The Time article begins:

    Ken Kocienda walks toward me, with a small white square pinned to his shirt. He taps the square with two fingers, eliciting a beep. “Play songs written by Prince, but not performed by Prince,” he says.

    Another beep. The SinĂ©ad O’Connor version of ‘Nothing Compares 2 U’—a song originally written by Prince—begins to play.

    Kocienda raises his palm. A green volume meter, pause button, and next-song button appear on his hand. He twists his wrist clockwise, and the volume rises. Anticlockwise, and the song gets quieter. He clasps his fingers, and the music pauses completely. Then he drops his hand and the green laser display vanishes.
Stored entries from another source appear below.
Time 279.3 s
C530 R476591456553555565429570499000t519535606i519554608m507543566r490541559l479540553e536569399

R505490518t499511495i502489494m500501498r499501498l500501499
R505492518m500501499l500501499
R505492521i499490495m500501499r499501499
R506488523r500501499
    “I just love the way the computer’s there, and then the computer’s gone,” Kocienda tells me, maintaining eye contact. “One of the aspects is, you stay in the moment with people that you’re with.”
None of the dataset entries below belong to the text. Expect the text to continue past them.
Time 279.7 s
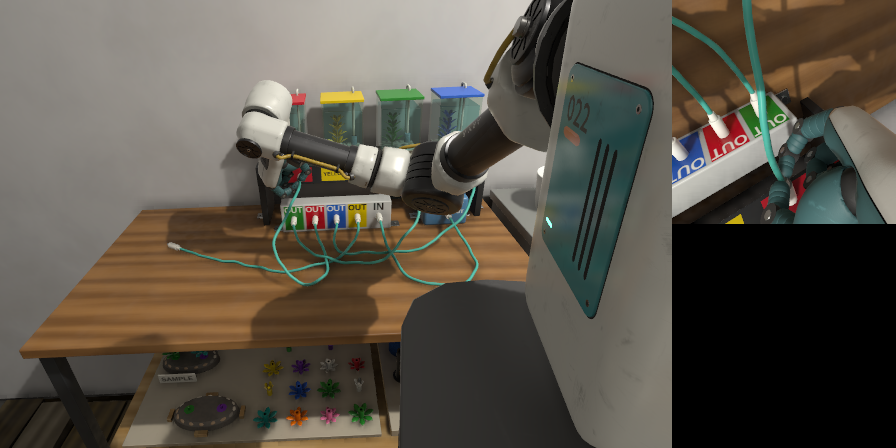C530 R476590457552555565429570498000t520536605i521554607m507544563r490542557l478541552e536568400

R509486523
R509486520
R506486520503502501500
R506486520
    Kocienda is the head of product engineering at Humane, a San Francisco company which, on Thursday, launched a device that its creators hope will be the iPhone for the AI generation. While the wearable computer, called the Humane Ai Pin, has a laser display that can be projected onto your hand if needed, the idea is that the device is screenless, instead conversing with its user in the form of speech. Its operating system calls upon AI large language models, including OpenAI’s GPT-4, for tasks as varied as calling a friend, translating a face-to-face conversation in real time, taking photographs, reminding you what your partner texted you last Thursday, or settling a dinnertime dispute about how many moons Jupiter has. ...

2 comments:

  1. I could go for the pin thingy - seems much more human than the phone. Time will tell.